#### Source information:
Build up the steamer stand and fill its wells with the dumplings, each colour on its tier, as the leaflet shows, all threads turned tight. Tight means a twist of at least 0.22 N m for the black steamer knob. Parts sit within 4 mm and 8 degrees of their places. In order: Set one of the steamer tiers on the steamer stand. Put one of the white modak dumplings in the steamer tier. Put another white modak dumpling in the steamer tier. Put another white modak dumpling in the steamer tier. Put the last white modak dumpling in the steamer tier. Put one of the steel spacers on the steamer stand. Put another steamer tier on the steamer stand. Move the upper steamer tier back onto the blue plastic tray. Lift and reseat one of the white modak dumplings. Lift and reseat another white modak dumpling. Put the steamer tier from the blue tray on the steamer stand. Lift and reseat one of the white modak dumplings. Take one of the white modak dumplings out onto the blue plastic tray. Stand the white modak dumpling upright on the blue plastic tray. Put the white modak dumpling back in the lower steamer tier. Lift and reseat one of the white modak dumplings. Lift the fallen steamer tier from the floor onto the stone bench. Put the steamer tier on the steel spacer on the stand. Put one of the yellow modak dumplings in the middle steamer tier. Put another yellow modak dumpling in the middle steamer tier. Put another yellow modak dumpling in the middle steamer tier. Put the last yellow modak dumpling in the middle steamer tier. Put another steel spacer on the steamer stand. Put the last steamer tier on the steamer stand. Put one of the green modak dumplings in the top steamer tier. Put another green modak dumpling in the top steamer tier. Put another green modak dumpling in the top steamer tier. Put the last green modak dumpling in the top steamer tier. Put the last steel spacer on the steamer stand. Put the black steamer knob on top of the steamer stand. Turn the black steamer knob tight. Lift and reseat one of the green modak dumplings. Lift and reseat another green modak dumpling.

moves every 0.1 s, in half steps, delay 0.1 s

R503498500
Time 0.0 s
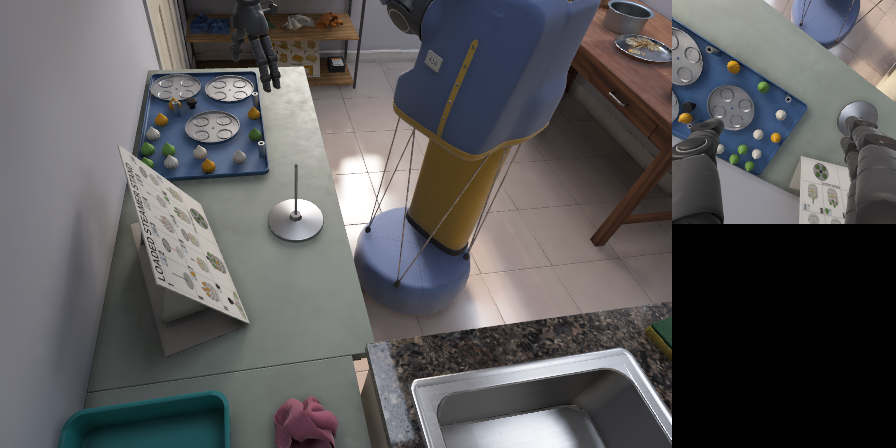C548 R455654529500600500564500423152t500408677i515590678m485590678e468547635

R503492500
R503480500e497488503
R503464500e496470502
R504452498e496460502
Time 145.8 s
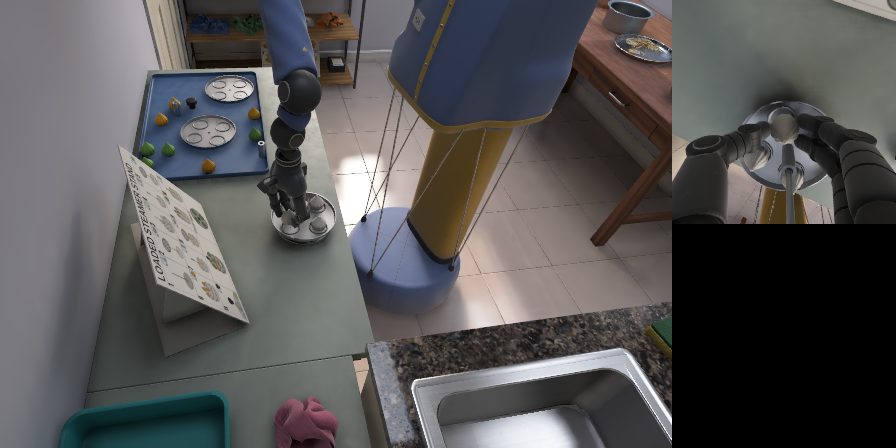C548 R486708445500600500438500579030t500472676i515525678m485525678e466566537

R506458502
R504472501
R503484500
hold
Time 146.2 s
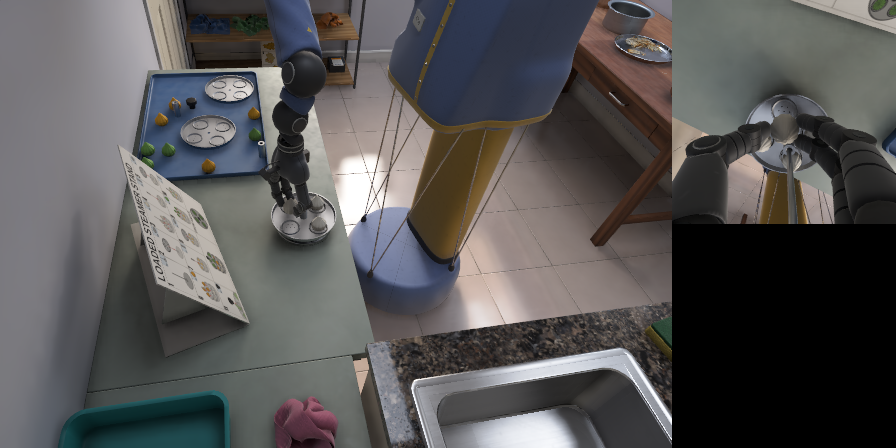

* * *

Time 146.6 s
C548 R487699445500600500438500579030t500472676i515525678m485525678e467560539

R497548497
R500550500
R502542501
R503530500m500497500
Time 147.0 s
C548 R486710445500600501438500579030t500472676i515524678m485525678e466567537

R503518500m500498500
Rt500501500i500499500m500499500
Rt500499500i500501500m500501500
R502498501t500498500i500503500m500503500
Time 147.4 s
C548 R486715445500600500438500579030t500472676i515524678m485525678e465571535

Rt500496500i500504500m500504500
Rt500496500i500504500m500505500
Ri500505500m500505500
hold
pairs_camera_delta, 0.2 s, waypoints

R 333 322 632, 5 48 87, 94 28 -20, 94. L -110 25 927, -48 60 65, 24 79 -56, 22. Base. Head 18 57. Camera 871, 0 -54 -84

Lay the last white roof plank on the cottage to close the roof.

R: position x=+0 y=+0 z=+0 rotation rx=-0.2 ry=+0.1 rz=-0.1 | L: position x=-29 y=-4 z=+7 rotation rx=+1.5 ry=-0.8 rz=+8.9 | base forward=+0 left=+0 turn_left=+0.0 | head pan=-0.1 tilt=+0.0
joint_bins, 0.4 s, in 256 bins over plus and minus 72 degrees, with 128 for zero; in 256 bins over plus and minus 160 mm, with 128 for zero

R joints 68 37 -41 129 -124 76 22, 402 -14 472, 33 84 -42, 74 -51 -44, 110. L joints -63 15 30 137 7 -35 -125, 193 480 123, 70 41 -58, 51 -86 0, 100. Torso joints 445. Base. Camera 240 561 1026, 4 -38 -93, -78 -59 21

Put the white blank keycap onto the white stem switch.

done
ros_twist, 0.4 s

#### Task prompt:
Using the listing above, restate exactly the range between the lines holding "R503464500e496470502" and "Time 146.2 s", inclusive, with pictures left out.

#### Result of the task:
R503464500e496470502
R504452498e496460502
Time 145.8 s
C548 R486708445500600500438500579030t500472676i515525678m485525678e466566537

R506458502
R504472501
R503484500
hold
Time 146.2 s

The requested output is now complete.